Based on preliminary studies and the literature research, our main research question is: “What is the effect of SRA-programming in a visual programming environment on computational thinking and specifically on the computational concepts addressed?”.

This main research question leads to the next sub-questions:

  1. 1.

    Can SRA-programming in a visual programming environment with an on-screen output be of added value concerning the development of computational thinking?

  2. 2.

    What impact on computational thinking can be achieved by integrating SRA-programming in a visual programming environment?

  3. 3.

    What is the influence of SRA-programming in a visual programming environment on complex computational concepts?

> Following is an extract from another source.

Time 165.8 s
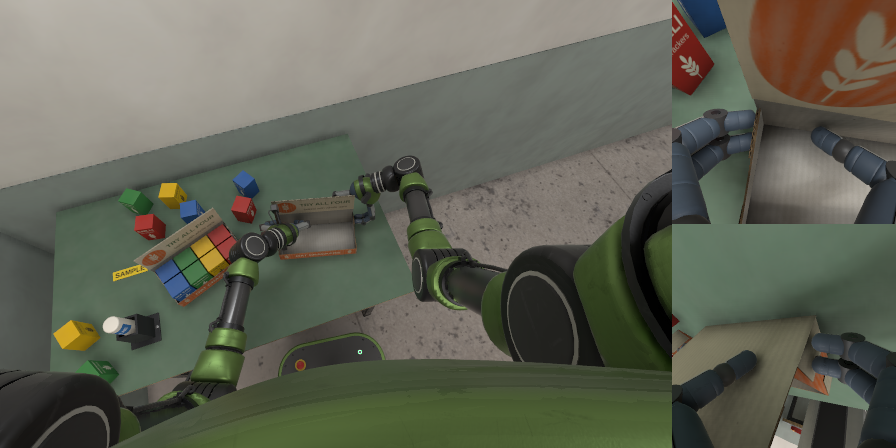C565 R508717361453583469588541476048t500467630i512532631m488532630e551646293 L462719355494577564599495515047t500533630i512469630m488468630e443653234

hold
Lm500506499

These sub-questions result in the following hypotheses:

  1. 1.

    The actual application of SRA-programming in a visual programming environment leads to a more successful solution of computational thinking tasks.

  2. 2.

    Applying SRA-programming in a visual programming environment leads to a higher level of development of computational thinking skills, compared to programming in a visual environment without the use of SRA.

  3. 3.

    The actual application of SRA-programming in a visual programming environment with on-screen output enables a higher understanding of complex computational concepts.

4 Method

In this research an intervention study (Creswell 2008) is used to identify the effect of SRA-programming on the development of computational thinking. To determine whether using SRA in two programming conditions (visual programming with or without the use of SRA) can make a difference in results, pupils use Bomberbot© as a visual programming environment with on-screen output to construct and to solve programming tasks.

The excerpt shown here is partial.